Norway has never accepted the dumping accusations and began negotiating with EU and in June the Commission decided to drop the punitive salmon duty and replace it with a minimum price for salmon. Both Norwegian farmers and Danish processors were relieved, but for the Danes the troubles were definitively not over. The first problem was --- who was going to get the refund of (now) withdrawn salmon duty. The Norwegians who handed over the cash duty or the Danes, who 'paid the price' for being dependent on Norwegian salmon in the market?

Death by duty?

There is no answer book for the maths, but Danish and Norwegian organisations have worked to find an agreement. According to Ole Hatlebakk, the director and owner of O.H. Fiskeeksport AS, the new minimum price regulation is the worst they could get.

"The problem is that the minimum prices for whole salmon and for salmon fillet don't harmonise. The Norwegian negotiators know the industry much better than the EU bureaucrats, giving the Norwegian processing industry a clear advantage. If they don't manage to change this, the European salmon industry will die", claims Hatlebakk.

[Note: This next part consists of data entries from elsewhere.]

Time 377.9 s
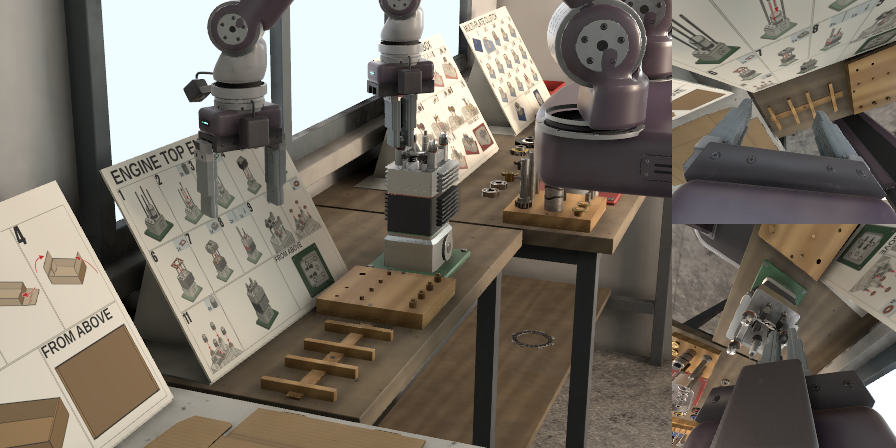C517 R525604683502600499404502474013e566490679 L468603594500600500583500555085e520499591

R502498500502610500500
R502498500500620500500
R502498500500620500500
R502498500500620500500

Even more worrying for them is the fact that the salmon price has continued to rise even after the duty was taken off. Processing companies dependent on long term agreements with supermarkets chains are getting squeezed. By the middle of July the average price was 28.50 NOK (€3.2) and still climbing. The value-adding industry in Denmark has reacted in different ways. Pan Fish actually has retreated. A-fish AS still has production in Poland, using cheap labour to lower the total costs. Another way to lower the costs, is switching to frozen salmon from Chile. Generally the Danish industry wants to avoid this, but in recent months there is evidence that Chilean product is being bought. Buying Chilean salmon is also more widespread among Denmark's Polish competitors, and some suggest that the fish from Chile may often end up under the same label in the same shelf packet as the Norwegian salmon. Denmark has modern facilities, skilled workers, keen traders and a long tradition in this sector.

Patient owners are hanging on for the rollercoaster to come out of its climb and head into a dive --- part of the normal ride in the industry. When the salmon price drops, the brave Danes should be able to make money again. However, since no one can tell when that will be, the survivors will be those with more diversified activities or a cashpile at the bank to help them weather the trough.